A VIEW TO INSPIRE READERS: Notre Dame, as seen through Shakespeare and Company. Photo by Barry Benepe.

I wrote my first article for WestView just over ten years ago in March 2008. It explored the need to calm traffic around Union Square Park, one of our city’s most crowded historic public places. Thirty years earlier, I had prepared a plan called Three Parks for Community Board Five, of which, I was a member. This plan proposed to link Madison Square to Washington Square along the historic Ladies’ Mile along Broadway and past Union Square. The emphasis was on channeling auto traffic and increasing pedestrian space. I made new drawings for Union Square which were incorporated in the visionary work of Transportation Commissioner, Janette Sadik-Khan, Mayor Bloomberg’s pragmatic street planner.

Broadway above Union Square is now a landscaped garden terrace with tables and chairs. 17th Street has colored slices providing a pedestrian promenade.
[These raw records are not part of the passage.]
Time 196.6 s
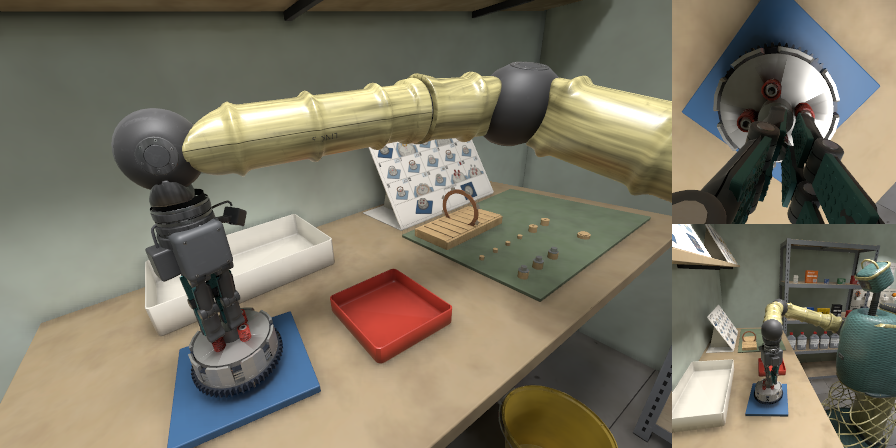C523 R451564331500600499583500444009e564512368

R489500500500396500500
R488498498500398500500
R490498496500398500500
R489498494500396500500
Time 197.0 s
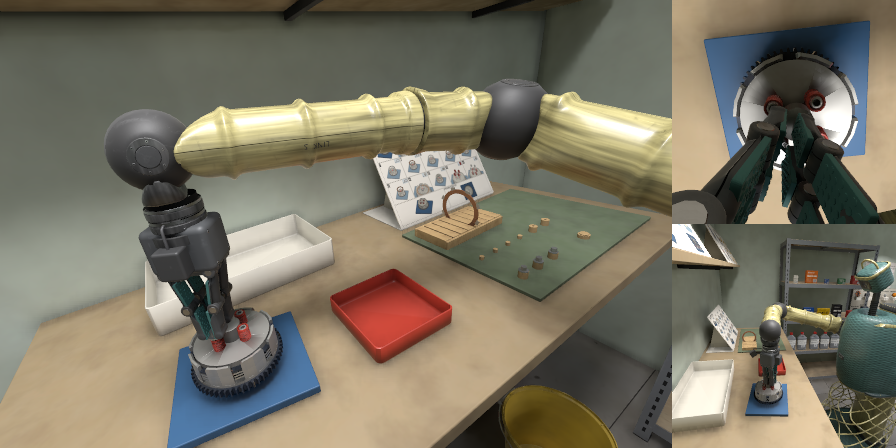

Fourth Avenue has bike lanes. The North and West sides of Union Square have seen parking lots converted to a true public square, limited to pedestrians, and the Greenmarket Farmers Market (four days a week).

During this time, we at WestView cheered and supported the process which humanized the city. All the writers for this unique monthly journal address the pressing needs of a city which should be devoted to the welfare of its citizens, whether health and hospitals, education, culture, parks and open space, historic preservation and its unique Hudson River waterfront. The talented writers meet monthly at the home of its publisher, George Capsis, where they share ideas and inspiration, seeking and welcoming feedback.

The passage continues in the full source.